I have another reason for calling this blog Gallican Anglican. In the remainder of the service following my ordination to the priesthood (a truly life-threatening experience, but more about that later) I found myself thinking two completely unrelated thoughts (along with a great many others, since ordination is not something that you can simply take in your stride). The first was the happy realisation that I would never have to read another book without coloured pictures in it ever again - i.e. no more exams. The second was the regret that I had not taken Francis as an ordination name in honour of St Francis de Sales.
I find some of the canonised saints rather alarming - Pius the Fifth, for example, stoking the inquisitorial fires and encouraging the Spanish Armada. But not Francis de Sales, and this for a number of reasons. Firstly, the example of his extraordinary holiness during what seems to have been a kind of nervous breakdown when he was a young man. For some reason he was convinced of the truth of the Augustinian doctrine of predestination: election to eternal joy for the few, and reprobation to eternal agony for the rest. And he included himself in the rest. But even so he made up his mind to serve the Lord in this life, before he was unable to do so in the fires of hell. That's pretty good, but it gets better. After months of this, in great agony of mind, he found himself in a Parisian Church saying the Memorare (Remember, O most loving Virgin Mary, that it is a thing unheard of that anyone ever had recourse to thy protection, implored thy help or sought thine intercession, and was left forsaken ... ) when he heard the voice of Christ saying to him, "I do not call myself the Damning One, my name is Jesus."
From that moment St Francis was completely restored, and went on to become one of the greatest spiritual teachers and writers of the western Church. He also went on to convert large swathes of Calvinists to a less sadistic deity than the one they had believed in hitherto, and as I noted in my last entry, he had that sane and sensible attitude to the office of the Roman Pontiff which all good Gallicans had, saying to Mother Angelique at Port Royal, "It is the duty of ecumenical councils to reform the head and members: they are above the Pope ... I know this, but prudence forbids my speaking of it, for I can hope for no results if I did speak.
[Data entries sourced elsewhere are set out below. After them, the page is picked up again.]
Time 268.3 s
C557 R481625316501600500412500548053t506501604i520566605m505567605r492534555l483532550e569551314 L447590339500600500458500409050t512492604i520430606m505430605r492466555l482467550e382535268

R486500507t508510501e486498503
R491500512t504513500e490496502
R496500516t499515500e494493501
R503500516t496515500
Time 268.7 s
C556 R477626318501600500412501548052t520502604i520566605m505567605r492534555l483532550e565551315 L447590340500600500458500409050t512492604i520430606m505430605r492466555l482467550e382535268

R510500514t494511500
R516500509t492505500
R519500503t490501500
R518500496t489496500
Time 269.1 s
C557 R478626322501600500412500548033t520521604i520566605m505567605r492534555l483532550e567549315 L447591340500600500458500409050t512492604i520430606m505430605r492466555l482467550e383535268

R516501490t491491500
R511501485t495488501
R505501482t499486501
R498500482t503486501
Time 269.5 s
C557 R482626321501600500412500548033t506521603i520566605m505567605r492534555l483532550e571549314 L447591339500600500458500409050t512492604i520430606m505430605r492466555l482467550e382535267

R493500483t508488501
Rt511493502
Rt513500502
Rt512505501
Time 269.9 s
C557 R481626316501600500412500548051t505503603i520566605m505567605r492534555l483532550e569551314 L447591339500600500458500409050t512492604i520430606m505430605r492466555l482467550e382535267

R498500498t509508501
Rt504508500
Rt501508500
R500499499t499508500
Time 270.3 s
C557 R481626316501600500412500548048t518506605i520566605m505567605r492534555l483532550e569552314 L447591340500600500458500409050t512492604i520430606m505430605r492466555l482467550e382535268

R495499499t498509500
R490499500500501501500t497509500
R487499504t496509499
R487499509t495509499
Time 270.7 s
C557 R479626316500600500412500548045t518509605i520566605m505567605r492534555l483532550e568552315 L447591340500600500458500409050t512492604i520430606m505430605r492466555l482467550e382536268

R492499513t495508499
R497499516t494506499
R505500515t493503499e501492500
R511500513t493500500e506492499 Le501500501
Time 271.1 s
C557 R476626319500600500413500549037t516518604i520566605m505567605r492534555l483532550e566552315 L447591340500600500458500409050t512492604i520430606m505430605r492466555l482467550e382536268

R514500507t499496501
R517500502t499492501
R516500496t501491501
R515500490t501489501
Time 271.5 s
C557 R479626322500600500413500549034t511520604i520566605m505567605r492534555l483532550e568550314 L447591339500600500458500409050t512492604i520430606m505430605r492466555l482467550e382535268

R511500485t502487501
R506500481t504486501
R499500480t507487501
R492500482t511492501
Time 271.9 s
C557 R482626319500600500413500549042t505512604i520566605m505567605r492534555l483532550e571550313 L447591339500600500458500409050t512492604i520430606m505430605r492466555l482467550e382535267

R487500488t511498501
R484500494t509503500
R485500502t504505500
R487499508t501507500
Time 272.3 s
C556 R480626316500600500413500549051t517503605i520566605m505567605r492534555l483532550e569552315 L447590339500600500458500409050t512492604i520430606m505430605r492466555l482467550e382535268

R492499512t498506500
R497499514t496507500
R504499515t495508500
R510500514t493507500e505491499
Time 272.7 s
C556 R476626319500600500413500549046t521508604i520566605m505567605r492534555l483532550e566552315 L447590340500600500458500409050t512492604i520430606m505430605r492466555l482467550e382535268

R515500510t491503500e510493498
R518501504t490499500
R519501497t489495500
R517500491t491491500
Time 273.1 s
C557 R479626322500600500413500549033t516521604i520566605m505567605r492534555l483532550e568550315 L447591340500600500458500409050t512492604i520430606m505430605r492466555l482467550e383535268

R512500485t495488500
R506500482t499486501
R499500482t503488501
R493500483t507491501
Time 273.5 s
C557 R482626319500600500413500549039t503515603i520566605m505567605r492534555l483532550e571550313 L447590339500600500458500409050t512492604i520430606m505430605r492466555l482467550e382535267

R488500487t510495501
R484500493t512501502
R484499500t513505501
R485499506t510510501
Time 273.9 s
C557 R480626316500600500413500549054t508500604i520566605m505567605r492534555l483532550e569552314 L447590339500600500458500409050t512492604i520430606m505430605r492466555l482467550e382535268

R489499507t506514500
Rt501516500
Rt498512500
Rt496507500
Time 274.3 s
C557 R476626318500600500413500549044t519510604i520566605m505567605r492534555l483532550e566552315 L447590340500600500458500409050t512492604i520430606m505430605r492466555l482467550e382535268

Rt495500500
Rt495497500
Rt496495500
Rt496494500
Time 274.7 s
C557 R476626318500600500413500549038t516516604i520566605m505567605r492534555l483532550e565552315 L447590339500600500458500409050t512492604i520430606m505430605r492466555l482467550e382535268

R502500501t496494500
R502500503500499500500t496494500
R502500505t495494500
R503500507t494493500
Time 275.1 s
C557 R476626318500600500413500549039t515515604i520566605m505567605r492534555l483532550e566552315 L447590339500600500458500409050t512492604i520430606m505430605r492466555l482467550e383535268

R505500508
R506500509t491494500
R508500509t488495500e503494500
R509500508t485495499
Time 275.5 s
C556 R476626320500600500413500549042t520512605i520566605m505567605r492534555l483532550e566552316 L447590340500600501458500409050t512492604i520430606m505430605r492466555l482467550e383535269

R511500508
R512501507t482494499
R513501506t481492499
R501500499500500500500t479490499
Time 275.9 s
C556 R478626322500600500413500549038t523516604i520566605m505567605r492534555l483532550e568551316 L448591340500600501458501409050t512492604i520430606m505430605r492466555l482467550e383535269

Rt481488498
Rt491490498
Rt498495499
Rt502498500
We must weep and pray in secret that God will put his hand to what man cannot ..."
As to my life-threatening ordination to the priesthood it took place in St Paul's in London years before the advent of the rather comely nave altar which adorns the cathedral now. However, there was at the time (1976) a temporary altar perched upon what looked like a very large box. There was not a great deal of room on the box, and besides the altar, most of it was occupied by Gerald, Bishop of London, Hewlett, Bishop of Willesden, and a number of others. In the late forties of the last century polio was becoming fashionable again in New Zealand, and I foolishly succumbed. For three or four years thereafter I wore callipers, but even so I have never really been all that steady on my feet, even when sober. Thus kneeling down before a rather large bishop on a very small ledge was somewhat alarming. Would I do an Otto Klemperer and fall backwards off the podium? Would my ordination on the top of a box be the immediate precursor to my funeral inside one? Only quick action by the bishop of Willesden prevented it. But I fear that before long he may well have wondered why he bothered.